Ilan Sharon, Minnesotans Against Terrorism

Ilan Sharon, a son of Jewish refugees from Libya and Egypt, was born and raised in Haifa, Israel.  Following his army service where he ranked as a Captain, he started a software company in Israel that later merged with a Minneapolis based company.   

As the Executive Director of Minnesotans Against Terrorism, Ilan speaks frequently on the issue of terrorism and the struggle for Peace in the Middle East. He presents to thousands, at various conferences, high schools, colleges, churches, synagogues and community events. Ilan and M.A.T has garnered wide spread media coverage including television broadcasts and radio shows.

What got you interested in fighting radical Islam?

Both my parents were born and raised in Muslim countries where some Muslims treated them nicely and some didn’t.  I was born and raised in Haifa, Israel where to this day Jews, Muslims, and Christians live in coexistence.  I used to visit Muslim cities in the area, and had Muslim friends. But still, we were in a constant war with the Muslim countries around us and I always hoped for a time where we could live in peace with our neighbors.

When the Oslo Peace Process started, I thought there was hope.  In the early 90's my company was acquired by a US-based company and I relocated to the US, but visited Israel often. In September 2000 I was in Israel when the second intifada started.  I recall watching on television how two Israeli reserve soldiers who accidentally drove to Ramallah, a Muslim city in the West Bank were lynched to death and their bodies were thrown out the window into a large angry crowd who continued to beat their corpses.
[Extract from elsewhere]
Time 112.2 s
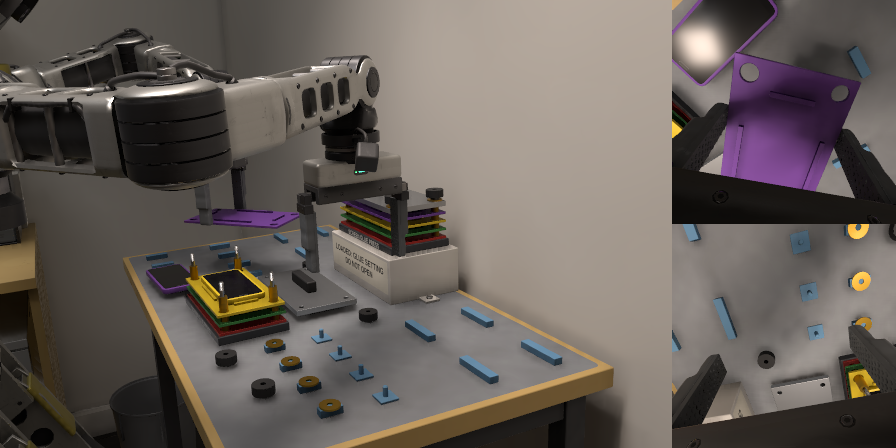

I couldn’t understand how after working towards peace for eight years, there was more hate than understanding.  I could no longer visit the same Arab cities I had as a boy. I decided to research the issue; including getting a hold on what is being said on Palestinian television, radio, newspapers and in mosques. What I discovered shocked and horrified me. Radical Islamic organizations had taken hold of the media and the mosque pulpit to spread hate towards America, Israel, Christians, Jews, and anyone that is not a radical Muslim. Their plan succeeded and a new Palestinian generation was growing to be radical and very dangerous, which only pushed further any hopes for peace.  

When I was back in the US I noticed the sweeping victory of the radical Muslim supporters and apologetics in the media. The main stream media was bending over backward to not portray the Palestinian radical Muslim terrorists as terrorists.  This is when I realized how dangerous these groups might be and when I decided that I need to do something about it.

What drives/inspires you?

I am a trained software engineer, which is my favorite job, however, I believe that what I do now is more important and will make more of an impact on the future world for my kids and grandkids.  When I finish a presentation or a project that has reached many people, I feel that I did the right thing and it keeps me going.  

It is extremely rewarding when moderate Muslim students approach me following a presentation and thank me for the presentation. Some even ask if I can come back and talk to another group. I enjoy getting to know people with similar values and their passion keeps me going. Last but not least, the support I receive from my wife to continue doing what I am doing, despite the fact that I took a big “pay cut” from my previous “normal job” is a great source of strength.

How do you feel you are making a difference?

When we founded M.A.T., we utilized a detailed survey and feedback tools which allow us to measure the success of various projects. The results so far have been better than we originally anticipated. One of the ways that we can judge our success is that those that disagree with us are trying to prevent us from speaking out. Their fear signifies that we have something important and legitimate to say. In addition to winning awards, we have also received wide media coverage that has been very positive. The coverage from our campaigns has encouraged others around the nation to start similar initiatives and we are proud to be a positive example for change.

What advice would you give to someone who wants to make a difference but doesn’t know how?

That is the amazing thing about the great documentaries that I have had the privilege to be a part of.  So many people tell me that they have wanted to do something for a while but felt that they either don’t know enough on the issue or are not comfortable to speak on it.  

The documentaries Obsession and The Third Jihad are a useful resource as they tell the story in a professional, factual and interesting way. I encourage individuals to invite a few friends or family over, and have a movie night to watch one of the films. Many even gave the DVDs away as holiday gifts for friends and family. For others I encourage them to help financially support these projects. At M.A.T., we make it easy for everyone to get informed and involved in some way or another.

Is there hope for the future, if yes, where?

Yes, there is hope. There will be good times and bad, but if we continue to embrace good values and remember that we are doing it for our kids and grandkids, we will succeed. The oppressive style of tyranny in radical Islam will not allow its followers to flourish in the long run, at the end of the day, our western values of freedom and human rights provide the best environment for society to succeed, and we will.

What is the goal of your organization?

We have a nicely defined mission statement which you can read on our website (http://www.MATmn.org), but our real goal is… to go out of business! I know it sounds funny, but this is what we are hoping for, that there will be no need for us to do what we do. Yes, it might take some time, but hopefully I will get to see it happen.